Ana Muniz é uma cantora e compositora que começou sua carreira bem cedo, aos treze anos – compondo desde os onze. Em seu primeiro álbum, +Sol+Riso (2012), Ana já apresentava uma voz marcante, letras reflexivas e melodias suaves. Essas músicas falam muito das suas experiências na adolescência, mas com uma notável maturidade, como em “História pra Contar” e “Confundindo os Azuis”.
Neste ano, Ana lançou o EP B.U.S.C.A.I. (Benevolente Unificação do Sagrado Cultivo ao Acordar, In Lak’Ech), que mostra uma verdadeira evolução de musicalidade: mais instrumentos, arranjos mais complexos e letras que falam das energias da terra, do coração e da alma.
Em entrevista ao Nonada, ela explica o nome do novo álbum, como o amadurecimento afetou sua personalidade e sua música e fala, em primeira mão, que pretende lançar um disco novo ainda em 2015.
Nonada – Por que Coletivo Ana Muniz?
Ana – Porque eu comecei tocando sozinha e fui encontrando mais pessoas até formar esse Coletivo. Antes, só se chamava Ana Muniz. Durante um tempo, se chamou Ana Muniz e os Três, porque eu tava tocando com três músicos que não eram desse coletivo. Depois, voltou a ser só Ana Muniz. Quando surgiu em 2014 o Autoral Social Clube, eu conheci a Luana Fernandes e o Rafael Pavão, ambos percussionistas, e o Rubens Baggio guitarrista. O meu irmão, Gabriel Muniz, é o baixista e o Rafael Cunha, que já conhecia, é o baterista. Então, Coletivo Ana Muniz foi em função de estarmos fazendo algo em conjunto, em coletivo, estarmos criando os arranjos em coletivo. Como não quisemos colocar um nome novo, já que já estava tão divulgado o Ana Muniz, colocamos Coletivo para que ficasse mais claro que estávamos fazendo isso em conjunto. Mas o Coletivo vai dar uma pausa, pois estou preparando um projeto acústico.
Nonada – Nas palavras do produtor do seu álbum mais recente, Pedretti Jr., você é o que se poderia esperar do encontro entre Björk e Elis Regina. O que você acha dessa declaração? Você busca inspiração nas duas cantoras?
Ana – Eu busco inspiração de muitas formas nelas, né, tanto a Björk quanto Elis Regina. São cantoras fantásticas. É uma alegria pra mim saber que simplesmente nasci na mesma cidade que Elis Regina (Porto Alegre) e que várias pessoas já comentaram sobre essa similaridade vocal. Eu gosto muito de ir crescendo e ter como referência essas grandes cantoras. Muito bom, muito bom.

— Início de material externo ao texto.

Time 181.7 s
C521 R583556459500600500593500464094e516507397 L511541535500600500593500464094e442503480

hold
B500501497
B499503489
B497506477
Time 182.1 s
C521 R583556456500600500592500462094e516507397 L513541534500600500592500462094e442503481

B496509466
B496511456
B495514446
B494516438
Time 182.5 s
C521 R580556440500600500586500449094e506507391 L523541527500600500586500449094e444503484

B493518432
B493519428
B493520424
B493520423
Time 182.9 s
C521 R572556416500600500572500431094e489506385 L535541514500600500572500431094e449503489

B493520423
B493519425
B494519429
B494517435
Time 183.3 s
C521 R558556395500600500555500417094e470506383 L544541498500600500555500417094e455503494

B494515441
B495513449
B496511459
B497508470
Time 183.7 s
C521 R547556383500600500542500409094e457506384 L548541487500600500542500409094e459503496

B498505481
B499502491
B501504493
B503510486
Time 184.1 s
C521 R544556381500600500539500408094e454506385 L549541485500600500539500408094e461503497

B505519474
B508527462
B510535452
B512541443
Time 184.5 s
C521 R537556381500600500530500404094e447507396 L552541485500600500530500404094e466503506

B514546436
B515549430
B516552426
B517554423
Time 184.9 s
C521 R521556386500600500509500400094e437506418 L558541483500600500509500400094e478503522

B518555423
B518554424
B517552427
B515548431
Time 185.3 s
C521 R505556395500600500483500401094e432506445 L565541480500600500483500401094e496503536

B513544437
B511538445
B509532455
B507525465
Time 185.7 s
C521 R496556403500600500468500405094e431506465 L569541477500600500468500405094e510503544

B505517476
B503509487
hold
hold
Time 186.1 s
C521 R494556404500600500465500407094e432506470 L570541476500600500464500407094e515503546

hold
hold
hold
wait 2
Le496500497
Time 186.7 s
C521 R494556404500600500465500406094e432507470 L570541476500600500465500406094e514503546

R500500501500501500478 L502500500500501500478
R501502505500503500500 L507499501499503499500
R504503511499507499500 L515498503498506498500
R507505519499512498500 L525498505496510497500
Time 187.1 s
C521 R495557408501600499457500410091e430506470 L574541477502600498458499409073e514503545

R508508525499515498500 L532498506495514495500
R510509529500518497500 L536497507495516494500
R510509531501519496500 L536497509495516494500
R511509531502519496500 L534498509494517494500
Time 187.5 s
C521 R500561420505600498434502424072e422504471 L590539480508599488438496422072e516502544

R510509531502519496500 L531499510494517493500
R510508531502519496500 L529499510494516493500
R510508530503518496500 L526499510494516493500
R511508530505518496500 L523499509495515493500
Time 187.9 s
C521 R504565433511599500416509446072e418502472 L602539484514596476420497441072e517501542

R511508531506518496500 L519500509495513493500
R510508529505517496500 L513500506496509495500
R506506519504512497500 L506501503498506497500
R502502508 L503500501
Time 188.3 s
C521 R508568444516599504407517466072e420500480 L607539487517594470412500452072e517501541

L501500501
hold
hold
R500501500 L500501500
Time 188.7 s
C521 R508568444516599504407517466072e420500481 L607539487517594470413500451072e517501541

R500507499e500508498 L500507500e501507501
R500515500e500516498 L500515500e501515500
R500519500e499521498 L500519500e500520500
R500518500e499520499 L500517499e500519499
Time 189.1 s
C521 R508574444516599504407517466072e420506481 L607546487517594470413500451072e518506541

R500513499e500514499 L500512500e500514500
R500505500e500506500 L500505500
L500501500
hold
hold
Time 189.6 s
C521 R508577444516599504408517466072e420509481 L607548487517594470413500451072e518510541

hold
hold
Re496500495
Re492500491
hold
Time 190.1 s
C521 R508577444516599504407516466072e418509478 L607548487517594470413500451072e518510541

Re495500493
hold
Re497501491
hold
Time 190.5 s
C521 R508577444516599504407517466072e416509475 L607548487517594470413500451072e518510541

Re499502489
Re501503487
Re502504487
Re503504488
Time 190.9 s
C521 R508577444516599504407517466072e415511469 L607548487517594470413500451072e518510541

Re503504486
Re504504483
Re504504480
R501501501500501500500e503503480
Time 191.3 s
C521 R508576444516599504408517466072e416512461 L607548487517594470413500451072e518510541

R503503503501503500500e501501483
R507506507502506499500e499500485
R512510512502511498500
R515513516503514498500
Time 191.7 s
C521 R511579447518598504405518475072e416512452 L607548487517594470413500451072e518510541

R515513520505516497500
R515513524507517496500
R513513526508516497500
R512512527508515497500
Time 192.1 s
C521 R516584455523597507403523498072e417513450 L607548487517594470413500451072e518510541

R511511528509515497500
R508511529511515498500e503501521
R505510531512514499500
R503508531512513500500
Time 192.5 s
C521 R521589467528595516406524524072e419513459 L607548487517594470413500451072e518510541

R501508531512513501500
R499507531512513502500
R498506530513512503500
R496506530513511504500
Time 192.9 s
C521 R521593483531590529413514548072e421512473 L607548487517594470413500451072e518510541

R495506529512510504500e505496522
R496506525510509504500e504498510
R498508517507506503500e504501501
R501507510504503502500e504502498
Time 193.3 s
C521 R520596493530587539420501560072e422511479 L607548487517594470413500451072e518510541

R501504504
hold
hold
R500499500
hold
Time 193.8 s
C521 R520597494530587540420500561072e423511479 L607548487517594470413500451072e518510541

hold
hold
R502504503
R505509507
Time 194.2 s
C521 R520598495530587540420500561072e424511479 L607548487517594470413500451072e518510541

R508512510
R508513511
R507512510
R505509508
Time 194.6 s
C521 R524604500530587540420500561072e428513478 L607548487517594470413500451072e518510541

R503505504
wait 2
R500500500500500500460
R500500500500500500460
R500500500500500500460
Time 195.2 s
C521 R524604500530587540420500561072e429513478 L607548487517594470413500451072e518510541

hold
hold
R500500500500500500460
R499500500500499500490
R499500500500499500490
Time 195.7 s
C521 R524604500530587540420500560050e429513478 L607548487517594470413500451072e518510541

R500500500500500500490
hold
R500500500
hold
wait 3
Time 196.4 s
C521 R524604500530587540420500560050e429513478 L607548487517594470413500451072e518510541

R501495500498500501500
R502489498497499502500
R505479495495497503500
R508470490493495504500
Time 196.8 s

Nonada – Seu novo EP é B.U.S.CA.I. (Benevolente Unificação do Sagrado Cultivo ao Acordar, In Lak’Ech). Como vocês chegaram a esse nome?
Ana – Foi uma inspiração que eu tive, pois a minha ideia era colocar uma sigla e dentro dessa sigla ter um significado. E essas palavras-chaves me tocam muito, porque a benevolência é muito importante, dentro do meu ponto de vista, nesse momento da terra. A gente tá precisando de compaixão, de boas ações para com o outro, sair do ego de “fazer para si” e fazer para o outro, pelo outro e pela terra. Por isso a benevolência, para a gente ativar nossa atenção para a palavra. Unificação do Sagrado Cultivo ao Acordar é uma coisa só, porque tá unificando a ideia de cultivar o despertar das pessoas. Aí tem uma coisa muito interessante, que é o significado da palavra religião, que é religar. Então, a ideia é tu te reconectar com uma consciência, com um “estar desperto”, unificar todas as formas de crença, mesmo o ceticismo, dentro da ideia de benevolência. E “In Lak’Ech” significa “eu sou o outro você”, é uma expressão maia.
Nonada – O B.U.S.C.A.I. e o +Sol+Riso são álbuns completamente diferentes, tanto em letras, temas, quanto em melodias e arranjos. Qual o motivo desse amadurecimento, no seu ponto de vista?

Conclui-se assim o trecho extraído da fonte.